Fraudsters Impersonating Tesco in New Phone Scam, Police Warn

Cyber Security News

Police in Wales have issued a warning to residents about a new phone scam, in which fraudsters are impersonating supermarket giant Tesco.

Victims have reported receiving an automated call telling them that an order with Tesco has been placed and that £350 will be debited from their account. The automated message goes on to say “if this is not the right amount, please press 1 to go through to our fraud team.”

When worried victims press 1, they are put through to a scammer, who attempts to gain as many personal details as possible from them, including their bank details. The police warned that the scammers are highly sophisticated and will sound genuine. They advised: “If you receive a call like this, it’s best to hang up and either check your Tesco online account yourself, or call Tesco directly from a number you have obtained.”

The scam comes amid ongoing COVID-19 lockdown restrictions, a period which has seen a huge rise in online grocery shopping and click and collect services. Overall, the shift to online services and the economic and health uncertainties of the past year has led to fraudsters ramping up attempted scams. According to data from Barclays, impersonation was the joint highest form of scam (29%).

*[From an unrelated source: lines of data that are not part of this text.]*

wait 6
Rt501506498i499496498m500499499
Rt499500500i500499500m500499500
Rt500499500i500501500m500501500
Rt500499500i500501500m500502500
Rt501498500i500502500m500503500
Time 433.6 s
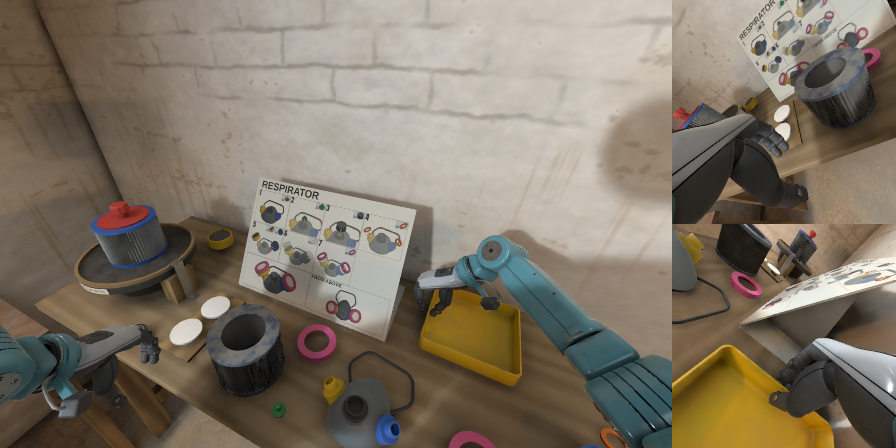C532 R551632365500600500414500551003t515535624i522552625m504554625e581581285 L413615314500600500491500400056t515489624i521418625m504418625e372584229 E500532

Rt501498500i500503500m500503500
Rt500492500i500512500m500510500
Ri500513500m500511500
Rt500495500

Commenting on the story, Ray Walsh, digital privacy expert at ProPrivacy, said: “These scams rely on clever scripts to convince people that they are being defrauded, so that worried victims hand over sensitive personal data, including their bank details.

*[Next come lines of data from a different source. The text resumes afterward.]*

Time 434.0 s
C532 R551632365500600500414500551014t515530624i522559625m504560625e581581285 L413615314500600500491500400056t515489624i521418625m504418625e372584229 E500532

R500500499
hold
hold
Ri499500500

“We remind everyone never to provide their personal information or payment details to anybody who calls them out of the blue, even if they claim to be from a huge brand like Tesco. If you have an order placed with Tesco and you receive a call like this which concerns you, hang up and make an inquiry with Tesco directly to check on the status of your delivery.

“According to some reports, the scammers may even attempt to convince the victim to install remote access software onto their PC to allow them to help remove malware that permitted the fake fraud to occur. Anybody who falls for this will be allowing cyber-criminals direct access to their PC so that they can install software designed to steal their data.”